2017.06.25

ニンジン

ベランダでできるキッチンガーデン 

 ニンジン(セリ科ニンジン属) 土壌医●藤巻久志

 

 団塊の世代が小学校の図工の時間にクレヨンで描いたニンジンは、ゴボウのように長い物でした。大長ニンジンの種はフワフワの「毛付き」で売られていました。昭和40年代になると収穫が楽な短根ニンジンが普及し、種も「毛除」になり、まきやすいコーティング(ペレット)種子も開発されました。
 大長ニンジンは子どもが嫌う野菜の筆頭でした。現在の短根ニンジンは、癖がなく甘味が強い品種が多くなりました。ニンジンジュースが好きな子どもも増えました。
ニンジンの種は独特の香りがし、毛除した種はわら草履に似ています。2~3mmの小さな種が土と水と太陽によって、おいしいニンジンになるから不思議です。

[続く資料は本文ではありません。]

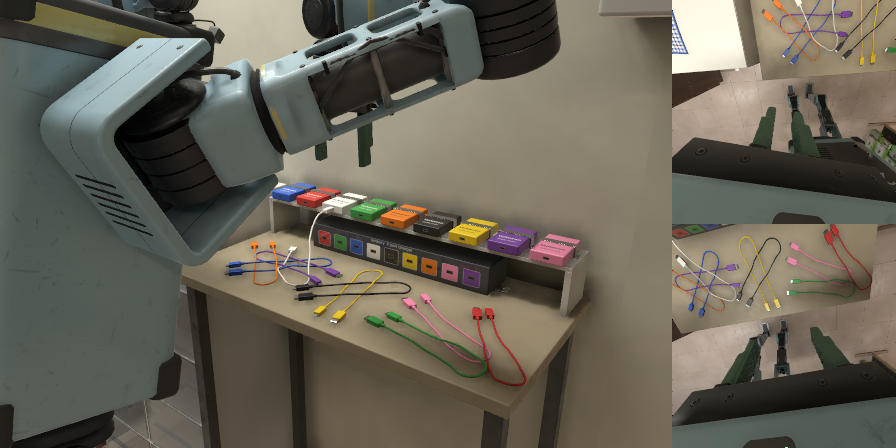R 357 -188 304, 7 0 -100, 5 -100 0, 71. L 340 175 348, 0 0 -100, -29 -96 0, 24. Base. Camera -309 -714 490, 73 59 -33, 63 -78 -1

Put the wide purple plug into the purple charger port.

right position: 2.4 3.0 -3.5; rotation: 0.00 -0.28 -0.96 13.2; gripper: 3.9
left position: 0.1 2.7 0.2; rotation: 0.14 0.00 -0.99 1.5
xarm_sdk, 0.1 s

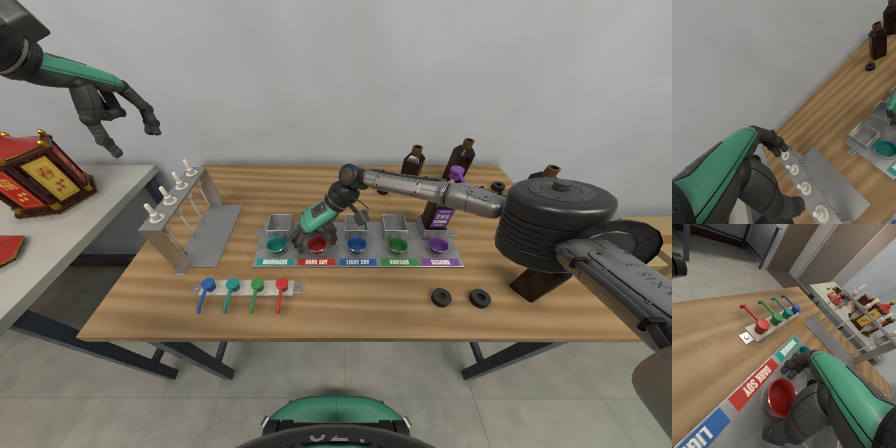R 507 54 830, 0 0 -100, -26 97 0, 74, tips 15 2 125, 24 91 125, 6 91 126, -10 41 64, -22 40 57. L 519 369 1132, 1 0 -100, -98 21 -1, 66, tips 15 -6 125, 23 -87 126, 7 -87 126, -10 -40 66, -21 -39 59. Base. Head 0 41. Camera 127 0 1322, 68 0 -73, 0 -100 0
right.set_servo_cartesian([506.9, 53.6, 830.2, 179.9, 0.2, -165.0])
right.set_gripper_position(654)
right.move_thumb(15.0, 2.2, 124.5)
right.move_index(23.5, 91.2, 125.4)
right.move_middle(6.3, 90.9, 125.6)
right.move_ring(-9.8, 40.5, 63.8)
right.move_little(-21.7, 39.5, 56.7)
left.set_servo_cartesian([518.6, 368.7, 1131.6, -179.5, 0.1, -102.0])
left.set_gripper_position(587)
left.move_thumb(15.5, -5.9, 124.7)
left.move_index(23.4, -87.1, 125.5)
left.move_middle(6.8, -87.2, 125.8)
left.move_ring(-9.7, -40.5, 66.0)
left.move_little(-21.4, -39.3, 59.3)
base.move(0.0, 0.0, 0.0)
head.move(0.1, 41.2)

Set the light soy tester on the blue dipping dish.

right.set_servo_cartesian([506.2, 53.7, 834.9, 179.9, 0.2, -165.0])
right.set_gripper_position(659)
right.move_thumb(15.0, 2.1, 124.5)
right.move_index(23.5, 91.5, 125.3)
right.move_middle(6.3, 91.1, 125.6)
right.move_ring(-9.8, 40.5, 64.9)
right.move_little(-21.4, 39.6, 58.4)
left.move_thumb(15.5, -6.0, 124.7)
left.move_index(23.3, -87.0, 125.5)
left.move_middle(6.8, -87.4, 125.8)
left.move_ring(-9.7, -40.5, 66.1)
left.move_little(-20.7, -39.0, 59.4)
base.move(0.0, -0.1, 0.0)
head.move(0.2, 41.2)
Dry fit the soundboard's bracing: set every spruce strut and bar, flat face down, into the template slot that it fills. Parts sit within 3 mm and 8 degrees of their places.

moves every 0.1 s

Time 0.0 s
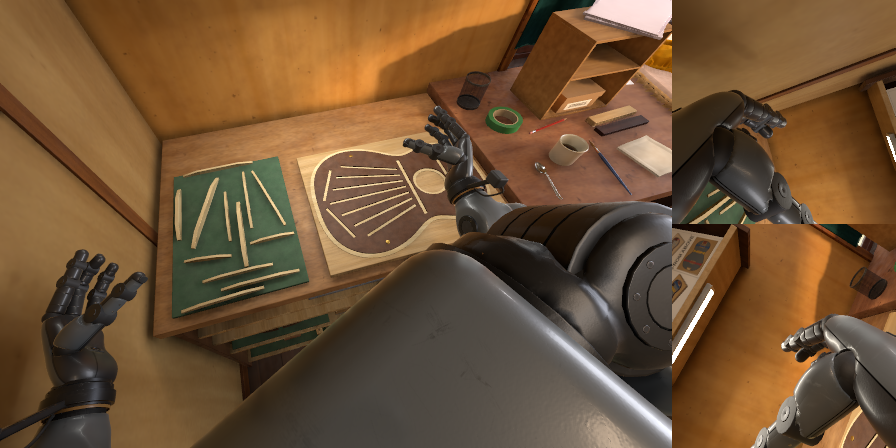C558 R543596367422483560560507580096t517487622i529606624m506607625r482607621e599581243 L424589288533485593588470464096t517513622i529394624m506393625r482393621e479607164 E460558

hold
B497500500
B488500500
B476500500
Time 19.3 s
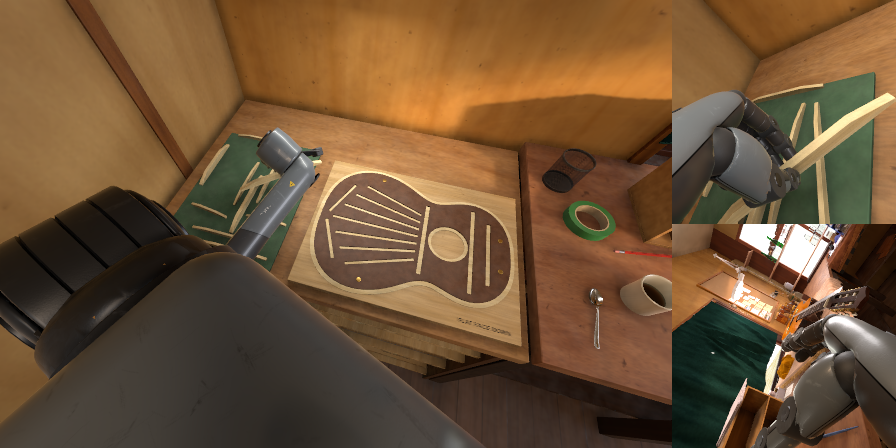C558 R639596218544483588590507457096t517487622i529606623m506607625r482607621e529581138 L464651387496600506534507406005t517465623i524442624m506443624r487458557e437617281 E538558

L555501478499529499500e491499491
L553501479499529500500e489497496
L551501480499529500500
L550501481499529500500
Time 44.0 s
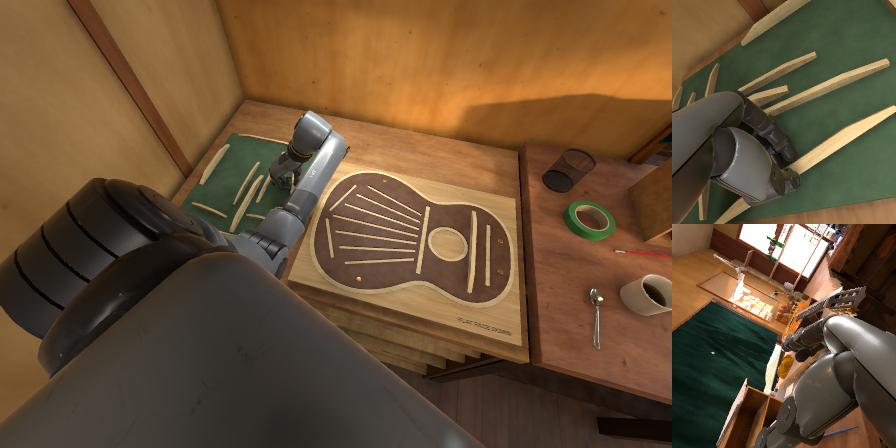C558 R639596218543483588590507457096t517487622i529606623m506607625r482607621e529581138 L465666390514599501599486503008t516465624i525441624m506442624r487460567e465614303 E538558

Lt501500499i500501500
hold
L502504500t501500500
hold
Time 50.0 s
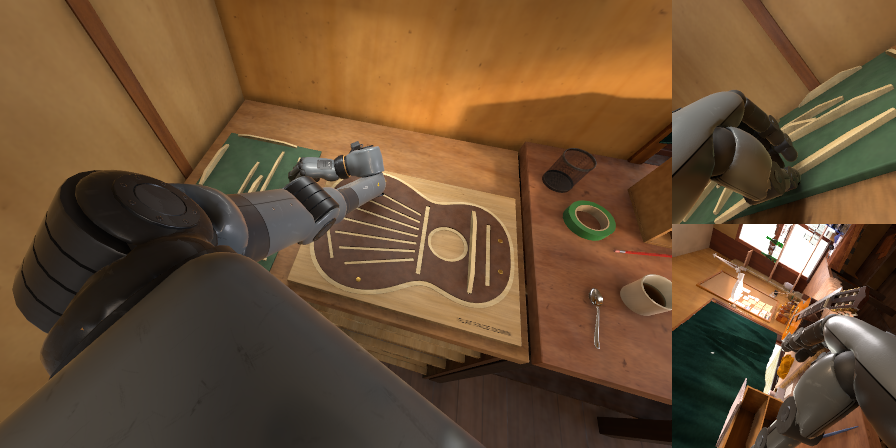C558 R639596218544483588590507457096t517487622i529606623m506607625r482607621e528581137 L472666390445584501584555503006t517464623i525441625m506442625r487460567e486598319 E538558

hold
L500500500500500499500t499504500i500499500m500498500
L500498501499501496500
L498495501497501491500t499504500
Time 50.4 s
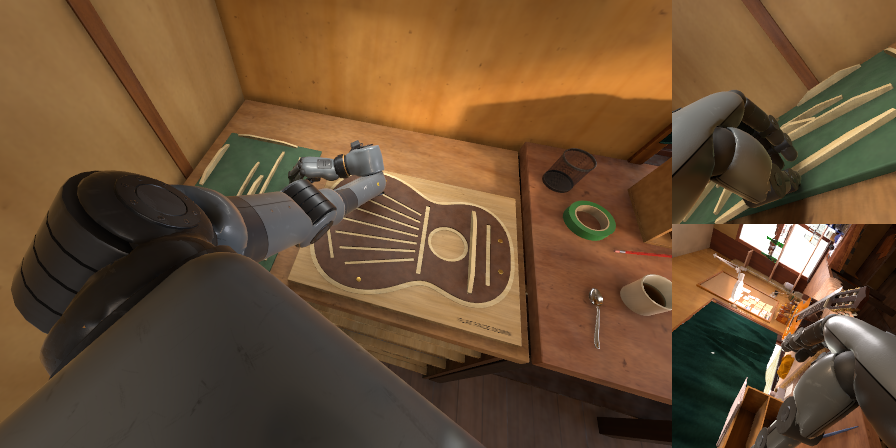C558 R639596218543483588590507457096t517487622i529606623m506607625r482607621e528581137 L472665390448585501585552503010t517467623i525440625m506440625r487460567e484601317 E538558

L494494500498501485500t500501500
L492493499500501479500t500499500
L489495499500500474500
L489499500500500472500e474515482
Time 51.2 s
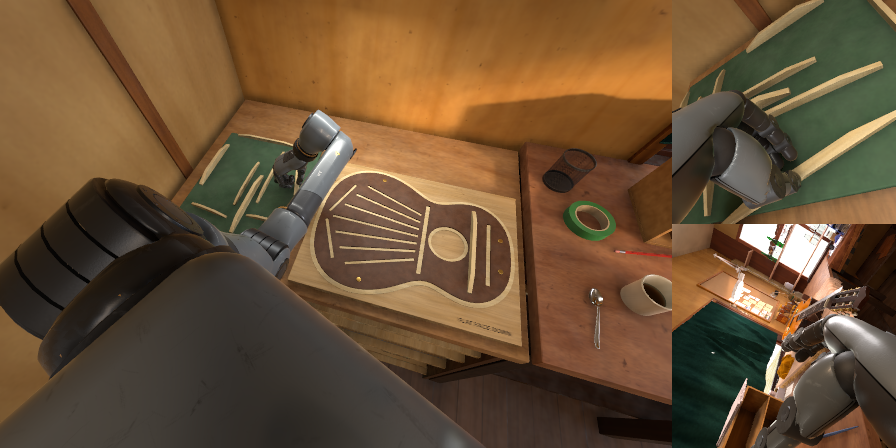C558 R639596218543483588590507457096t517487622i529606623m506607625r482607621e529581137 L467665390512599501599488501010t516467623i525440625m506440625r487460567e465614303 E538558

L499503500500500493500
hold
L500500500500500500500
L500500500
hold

 そんなワンダーランドをベランダで展開しましょう。短根ニンジンなら深さ20cm程度のプランターでも栽培できます。市販の培養土を入れ、日当たりの良い所で栽培してください。日陰では茎葉ばかりが茂って、根が太りません。
 ニンジンなどの根菜類は移植を嫌うのでじかまきします。5mm程度のまき溝を付けて筋まきします。好光性種子なので覆土はごく薄くします。種が土から水分を吸いやすくするために、表土を軽く手で押します。発芽するまでは土が乾かないように新聞紙を掛けておきます。
 本葉1~2枚になったら葉の密生しているところを順次間引きし、本葉5~6枚のときに株間10~15cmにします。間引きした物はサラダなどにして食べられます。根部の肩が日に当たると緑色に変色してしまうので、間引き後は根が露出しないように土寄せ、または増し土をします。追肥は1000倍の液肥を7~10日置きに施します。
 種まき後3~4カ月で収穫できます。取れ立てのニンジンは葉も天ぷらなどにして食べられます。店頭では売られていないニンジンの葉を楽しめるのは、キッチンガーデンの醍醐味(だいごみ)です。